Que s’est-il exactement passé, avant, durant et après le cambriolage avec violences vécu par Jean-Pierre et Olga Romani, le 26 mai 2017 ? Depuis l’ouverture du procès aux assises de Haute-Corse, dans lequel cinq jeunes hommes sont accusés, les parties civiles ont eu la possibilité de témoigner de leurs souvenirs des événements.

Ce jeudi 2 décembre, quatrième jour d’audience, les accusés ont pris place à la barre, chacun à leur tour, pour dérouler leur version des faits. Des récits plus ou moins détaillés, dont voici une synthèse non-chronologique - qui ne se tient donc pas au strict suivi de l'ordre de passage -, et uniquement basée sur les déclarations successives des accusés.

J-2 : le repérage des lieux

L’histoire débute "l’avant-veille du cambriolage". Jean-Baptiste Gaffory raconte avoir effectué aux côtés d’une seconde personne qu’il refuse de nommer un repérage des lieux. "A ce moment-là, je vois une personne partir de la propriété [des victimes]. C’était un homme d’une quarantaine d’années, assez costaud, le crâne chauve. J’ai pensé qu’il s’agissait de monsieur Romani."

Jean-Baptiste Gaffory fait remonter la description de l’individu au "commanditaire" de l’attaque, dont il ne dévoile là non plus pas l'identité. "Je lui ai demandé si c’était monsieur Romani. Il m’a dit oui. Ce qui fait que j’ai confondu la cible, admet-il, les larmes aux yeux comme dans la voix. Et ça a eu une incidence sur tout le reste de l’affaire."

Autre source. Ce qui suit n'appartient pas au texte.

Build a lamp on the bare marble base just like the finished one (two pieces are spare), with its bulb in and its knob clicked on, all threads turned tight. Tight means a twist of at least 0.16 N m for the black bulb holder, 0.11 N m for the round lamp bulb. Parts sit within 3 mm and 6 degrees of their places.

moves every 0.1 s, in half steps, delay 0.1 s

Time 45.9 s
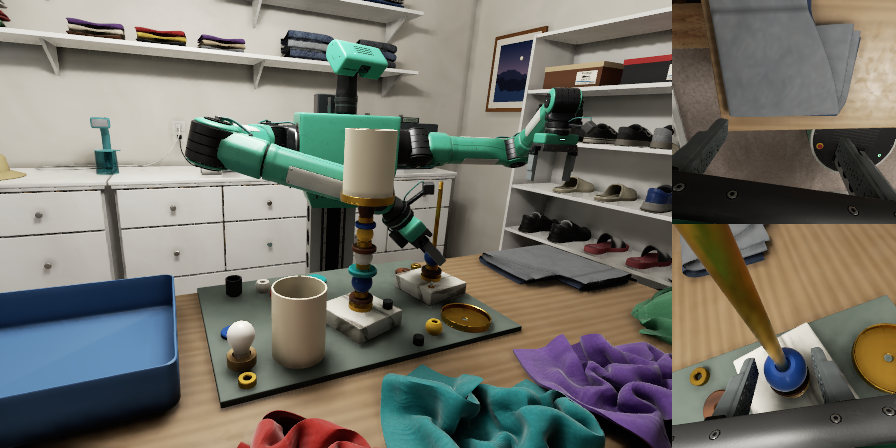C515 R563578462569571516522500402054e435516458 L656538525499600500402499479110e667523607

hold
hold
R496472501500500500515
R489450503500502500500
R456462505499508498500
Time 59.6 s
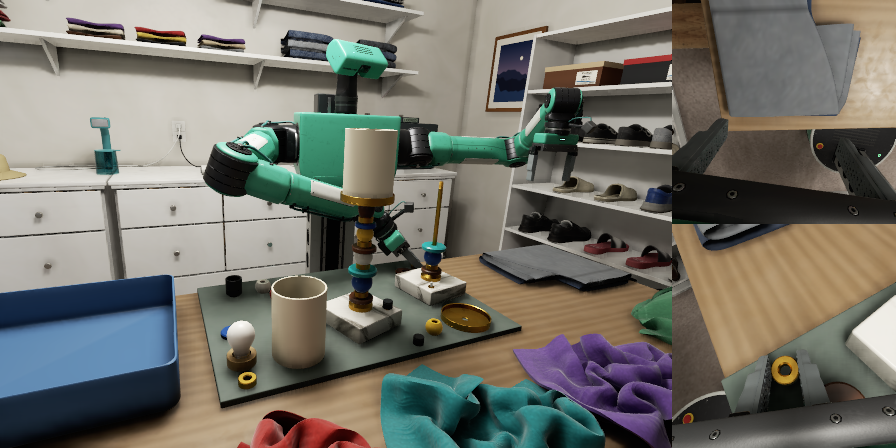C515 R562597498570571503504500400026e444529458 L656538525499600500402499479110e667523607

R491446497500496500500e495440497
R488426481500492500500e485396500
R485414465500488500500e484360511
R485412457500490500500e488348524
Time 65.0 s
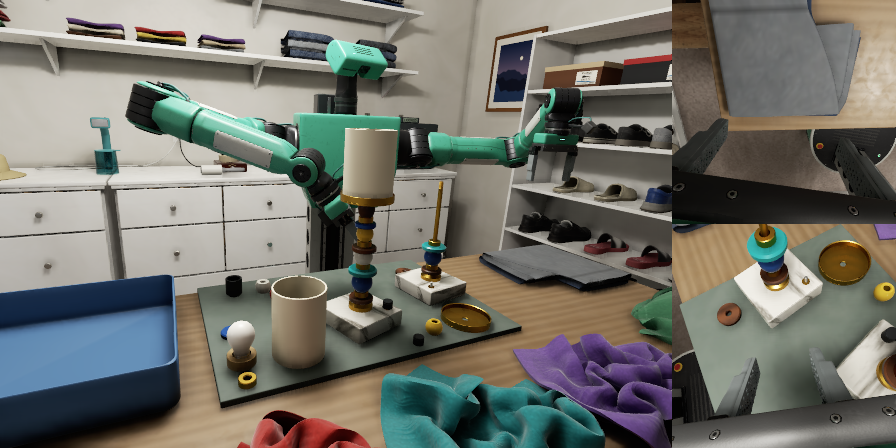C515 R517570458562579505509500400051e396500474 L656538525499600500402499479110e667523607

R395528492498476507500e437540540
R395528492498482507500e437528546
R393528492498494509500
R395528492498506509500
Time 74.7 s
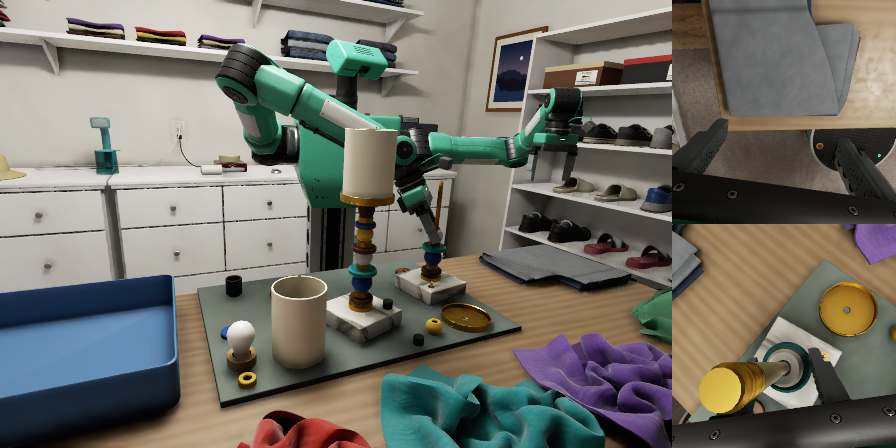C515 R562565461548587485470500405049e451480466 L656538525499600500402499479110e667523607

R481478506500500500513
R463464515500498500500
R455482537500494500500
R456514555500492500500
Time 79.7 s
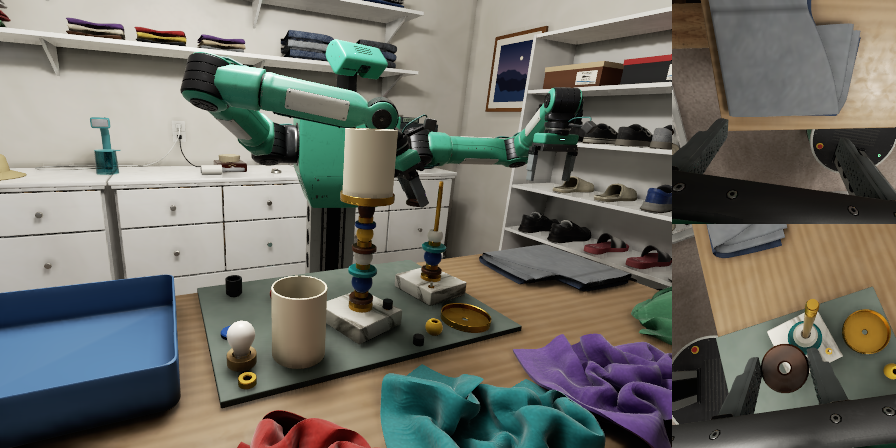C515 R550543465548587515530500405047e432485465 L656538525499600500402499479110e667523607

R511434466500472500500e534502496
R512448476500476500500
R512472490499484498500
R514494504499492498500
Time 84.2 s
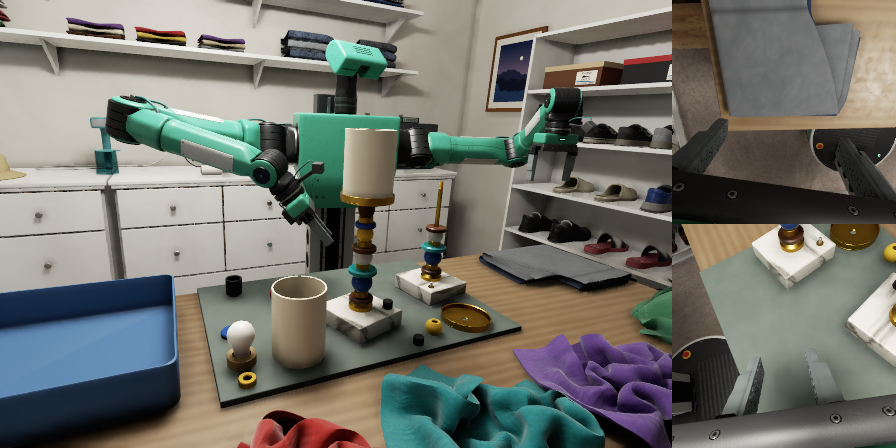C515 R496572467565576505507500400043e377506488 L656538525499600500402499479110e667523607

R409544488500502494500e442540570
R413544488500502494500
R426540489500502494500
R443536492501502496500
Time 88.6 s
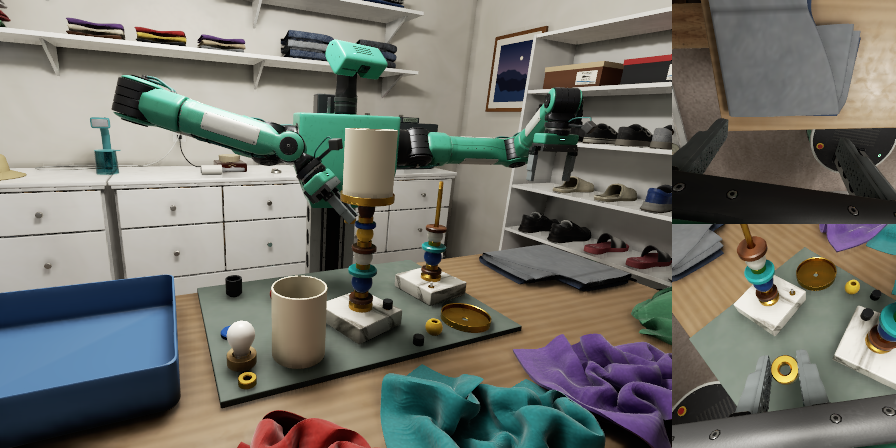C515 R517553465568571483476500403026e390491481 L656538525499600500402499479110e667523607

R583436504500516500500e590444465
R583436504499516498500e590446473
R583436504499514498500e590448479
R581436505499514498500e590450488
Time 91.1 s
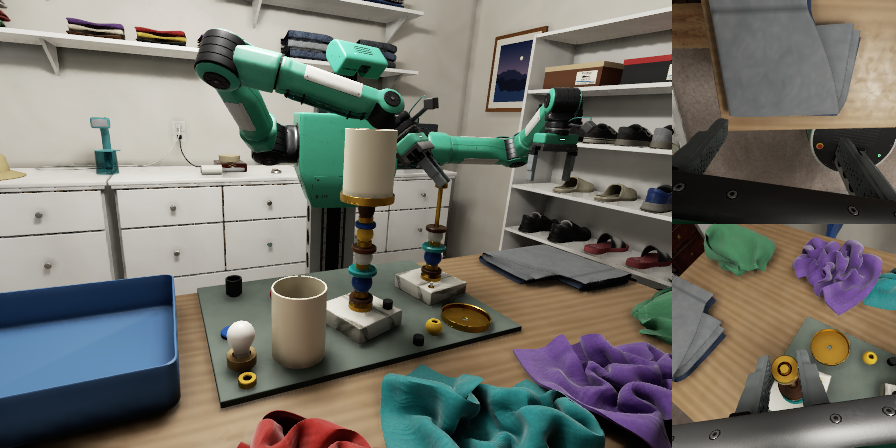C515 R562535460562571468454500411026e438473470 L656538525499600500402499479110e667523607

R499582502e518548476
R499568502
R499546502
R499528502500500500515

J-1 : la réunion préparatoire

La veille du cambriolage, une réunion préparatoire informelle est organisée. Ce rendez-vous, Anthony Rutily et Jean-Gabriel Del Piero indiquent ne pas en avoir le souvenir. Jean-Baptiste Gaffory admet lui y avoir participé : "Je ne me souviens plus de tout le monde. Mais je sais qu’il y avait aussi Jean-Gabriel et Maxime".

Affirmation confirmée par ce dernier, qui l’assure : Anthony Rutily et Andréa Gagliano s’y trouvaient également.

"Racontez-nous un peu le déroulé de cette réunion", l’interpelle le président de la cour, Thierry Jouve.

"Je n’appellerais pas vraiment ça une réunion préparatoire, estime Maxime D’Oriano. On était juste ensemble ce soir-là comme d’autres soirs, pour boire un coup. Le cambriolage, ça n’a pas été le premier sujet abordé, c’est juste arrivé dans la discussion."

"Qui l’a amené dans la conversation ?", l’arrête le président. "Je ne me souviens pas, s’excuse-t-il, avant de continuer : quand le projet est abordé, j’ai d’abord entendu qu’il manquait quelqu’un parce qu’il y a eu un désistement de dernière minute. Et puis on a commencé à m’en parler sans que je ne le demande. On m'a dit que c’était un cambriolage, qu’il y avait 200.000 euros à récupérer, que la personne qui vivait dans la maison était censée amener sa femme à l’hôpital ou la rejoindre, et qu’il n’y aurait donc personne à l’intérieur."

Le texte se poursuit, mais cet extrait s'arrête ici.